Vielleicht ist genau das jetzt unser Auftrag: die Wahrheit nicht verraten, die Wunde nicht verharmlosen, die Tradition nicht verachten, Petrus nicht verlassen — und unter dem Kreuz um jene Einheit beten, für die Christus sein Blut vergossen hat.

12 Responses

  1. Vergelt’s Gott für dieses Statement. Da kann man sehr viel mitnehmen. Hoffe, dass das der eine oder die andere der Piusbruderschaft liest. Denn das regt an zum Nachdenken.

    1. Ich glaube, gerade davon müssen wir wegkommen. Zu sagen, es wäre gut wenn der eine oder andere dies hört oder jenes. Das ist nicht hilfreich.

      1. Lieber Don Philipp, sehr gut geschrieben, du sprichst mir aus dem Herzen. Herzliches Vergelts Gott für diesen wertvollen Beitrag 🙏🙏🙏🕊️

  2. Ein hervorragender Beitrag. Ich teile die dargestellte Sichtweise und halte diesen Ansatz für überzeugend und empfehlenswert.
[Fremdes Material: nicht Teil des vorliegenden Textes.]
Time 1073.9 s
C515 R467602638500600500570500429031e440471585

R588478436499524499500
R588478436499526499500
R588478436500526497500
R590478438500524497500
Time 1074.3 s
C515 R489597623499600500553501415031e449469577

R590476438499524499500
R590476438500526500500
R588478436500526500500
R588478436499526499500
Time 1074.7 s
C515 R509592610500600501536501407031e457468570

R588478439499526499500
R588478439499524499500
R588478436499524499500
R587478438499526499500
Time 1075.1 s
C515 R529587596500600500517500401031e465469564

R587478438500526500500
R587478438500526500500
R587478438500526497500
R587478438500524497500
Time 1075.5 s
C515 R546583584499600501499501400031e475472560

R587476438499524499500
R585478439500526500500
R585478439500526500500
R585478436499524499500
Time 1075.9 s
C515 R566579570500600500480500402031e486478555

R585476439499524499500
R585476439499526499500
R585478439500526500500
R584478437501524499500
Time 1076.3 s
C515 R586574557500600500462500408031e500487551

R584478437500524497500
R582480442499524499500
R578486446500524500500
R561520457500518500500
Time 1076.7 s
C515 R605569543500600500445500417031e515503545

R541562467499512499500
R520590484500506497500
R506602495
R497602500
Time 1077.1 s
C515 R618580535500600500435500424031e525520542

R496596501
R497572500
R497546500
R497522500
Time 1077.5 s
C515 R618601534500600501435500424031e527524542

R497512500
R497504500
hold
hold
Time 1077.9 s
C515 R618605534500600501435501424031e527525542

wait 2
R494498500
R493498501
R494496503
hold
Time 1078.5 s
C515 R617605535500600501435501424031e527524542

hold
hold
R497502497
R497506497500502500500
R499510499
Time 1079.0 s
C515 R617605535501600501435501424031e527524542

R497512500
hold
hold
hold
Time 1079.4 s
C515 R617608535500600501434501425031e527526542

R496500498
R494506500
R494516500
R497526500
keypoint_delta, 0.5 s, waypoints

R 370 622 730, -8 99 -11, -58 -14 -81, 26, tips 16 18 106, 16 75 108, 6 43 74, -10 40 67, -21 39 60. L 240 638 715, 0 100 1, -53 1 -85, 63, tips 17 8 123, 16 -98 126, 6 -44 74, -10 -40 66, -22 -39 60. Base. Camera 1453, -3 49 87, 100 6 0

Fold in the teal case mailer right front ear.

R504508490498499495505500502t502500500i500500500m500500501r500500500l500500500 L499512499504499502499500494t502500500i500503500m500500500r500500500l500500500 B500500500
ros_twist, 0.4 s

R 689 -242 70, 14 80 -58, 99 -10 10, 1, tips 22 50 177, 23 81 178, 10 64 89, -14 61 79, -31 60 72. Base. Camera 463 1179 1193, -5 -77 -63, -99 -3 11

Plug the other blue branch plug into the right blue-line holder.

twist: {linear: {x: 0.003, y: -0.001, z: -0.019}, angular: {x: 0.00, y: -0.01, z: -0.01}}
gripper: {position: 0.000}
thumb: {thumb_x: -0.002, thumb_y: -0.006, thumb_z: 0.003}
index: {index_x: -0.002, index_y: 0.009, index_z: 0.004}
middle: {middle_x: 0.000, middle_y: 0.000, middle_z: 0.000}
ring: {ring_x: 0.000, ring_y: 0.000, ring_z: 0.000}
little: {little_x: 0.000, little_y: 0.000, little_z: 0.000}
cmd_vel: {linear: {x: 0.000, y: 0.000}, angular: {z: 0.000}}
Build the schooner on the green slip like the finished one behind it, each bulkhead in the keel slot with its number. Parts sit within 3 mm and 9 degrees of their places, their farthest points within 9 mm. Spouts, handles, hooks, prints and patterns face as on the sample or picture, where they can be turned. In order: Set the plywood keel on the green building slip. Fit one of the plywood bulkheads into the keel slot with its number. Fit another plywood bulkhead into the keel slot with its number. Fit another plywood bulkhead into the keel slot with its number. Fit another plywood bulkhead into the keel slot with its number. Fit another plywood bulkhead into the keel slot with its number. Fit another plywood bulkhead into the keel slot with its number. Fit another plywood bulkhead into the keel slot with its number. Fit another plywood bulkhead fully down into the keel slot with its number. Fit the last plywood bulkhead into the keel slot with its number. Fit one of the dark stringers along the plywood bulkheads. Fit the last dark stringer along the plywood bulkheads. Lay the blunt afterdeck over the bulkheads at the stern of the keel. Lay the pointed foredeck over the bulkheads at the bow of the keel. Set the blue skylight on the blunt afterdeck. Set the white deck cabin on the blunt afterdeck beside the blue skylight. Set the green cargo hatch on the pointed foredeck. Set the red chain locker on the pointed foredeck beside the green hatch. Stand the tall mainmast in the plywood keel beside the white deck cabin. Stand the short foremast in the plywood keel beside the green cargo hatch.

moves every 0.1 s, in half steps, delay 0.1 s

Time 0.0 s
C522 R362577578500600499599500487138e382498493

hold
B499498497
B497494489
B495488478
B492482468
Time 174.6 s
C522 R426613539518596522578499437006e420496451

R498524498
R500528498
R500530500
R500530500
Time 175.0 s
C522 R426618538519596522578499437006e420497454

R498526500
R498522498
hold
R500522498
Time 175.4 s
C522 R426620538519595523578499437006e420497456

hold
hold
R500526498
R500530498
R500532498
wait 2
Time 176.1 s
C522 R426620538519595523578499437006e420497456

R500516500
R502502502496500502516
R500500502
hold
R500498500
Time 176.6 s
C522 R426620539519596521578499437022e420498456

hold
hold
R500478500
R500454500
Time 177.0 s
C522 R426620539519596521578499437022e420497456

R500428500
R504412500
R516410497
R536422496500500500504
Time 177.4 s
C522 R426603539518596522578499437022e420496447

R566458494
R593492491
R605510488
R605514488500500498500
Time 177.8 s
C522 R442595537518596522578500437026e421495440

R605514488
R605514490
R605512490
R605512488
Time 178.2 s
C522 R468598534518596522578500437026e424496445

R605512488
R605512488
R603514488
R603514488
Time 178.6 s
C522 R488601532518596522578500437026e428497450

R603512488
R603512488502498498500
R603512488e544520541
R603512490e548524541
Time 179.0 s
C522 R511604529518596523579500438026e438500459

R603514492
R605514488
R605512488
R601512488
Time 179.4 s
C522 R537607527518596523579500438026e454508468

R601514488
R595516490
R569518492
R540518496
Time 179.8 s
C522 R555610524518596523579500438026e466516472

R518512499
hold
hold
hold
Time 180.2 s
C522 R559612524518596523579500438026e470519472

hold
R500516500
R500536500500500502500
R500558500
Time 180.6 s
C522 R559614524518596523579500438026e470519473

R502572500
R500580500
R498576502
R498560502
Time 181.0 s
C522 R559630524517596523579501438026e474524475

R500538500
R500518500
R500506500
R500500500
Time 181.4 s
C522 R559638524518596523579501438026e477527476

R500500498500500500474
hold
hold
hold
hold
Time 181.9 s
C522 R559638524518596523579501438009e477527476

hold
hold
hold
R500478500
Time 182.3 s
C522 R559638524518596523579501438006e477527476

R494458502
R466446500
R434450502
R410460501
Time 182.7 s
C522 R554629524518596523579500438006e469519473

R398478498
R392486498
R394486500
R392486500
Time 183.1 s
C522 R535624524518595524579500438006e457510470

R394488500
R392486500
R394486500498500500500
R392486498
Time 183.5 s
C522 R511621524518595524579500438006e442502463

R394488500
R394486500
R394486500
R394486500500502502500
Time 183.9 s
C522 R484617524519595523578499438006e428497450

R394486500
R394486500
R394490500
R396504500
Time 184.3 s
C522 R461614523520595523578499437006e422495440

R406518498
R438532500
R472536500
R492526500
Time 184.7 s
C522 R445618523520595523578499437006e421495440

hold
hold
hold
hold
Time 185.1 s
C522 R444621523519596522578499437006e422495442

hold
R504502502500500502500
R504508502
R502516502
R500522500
  3. Lieber Don Isenegger, Sie sprechen mir aus dem Herzen. Ewiges vergelts Gott für Ihre Worte! Möge Jesus Sie reichlich segnen und der hl. Geist Sie weiterhin führen 🙏🏻🕊️

  4. Ich bin sehr dankbar und glücklich über diesen tiefgründigen, ausgewogenen und sorgfältig formulierten Artikel. Diakon Urban Camenzind-Herzog

  5. Lieber Philip, das ist der der beste Kommentar den ich über dieses schwere Ereignis gelesen habe! Ewiges Vergelts Gott!

  6. Ich schliesse mich den Kommentaren hier an, lieber Don Philipp. Das ist hervorragend geschrieben (Schreiben ist denken, Schopenhauer). Danke dem Allerhöchsten, dass er Dich in seinen Dienst gerufen hat. In Demut und Liebe klar sein, die Wahrheit sprechen. Das machst Du hervorragend. Und Du zelbrierst auch die Heilige Messe so, dass ich die Anwesenheit Jesus spüre. Dass seine Würde, Barmherzigkeit, Herrlichkeit und Liebe spürbar, ja greifbar, werden. Ich freue mich auf Donnerstag.

  7. Der Artikel beschreibt den ganzen Kontext in ausführlicher Weise; wohlwollend, warmherzig, liebevoll und fokussiert das Thema dabei aus verschiedenen möglichen Betrachtungsweisen.
    Könnten hier aus einem anderen Kontext heraus auch noch weitere mögliche Fragen hineinspielen?
    Erscheinungsort Garabandal, Botschaft der Mutter Gottes von 1965: «Es werden viele Kardinäle, Bischöfe und Priester viele Seelen mit in die Tiefe reissen.»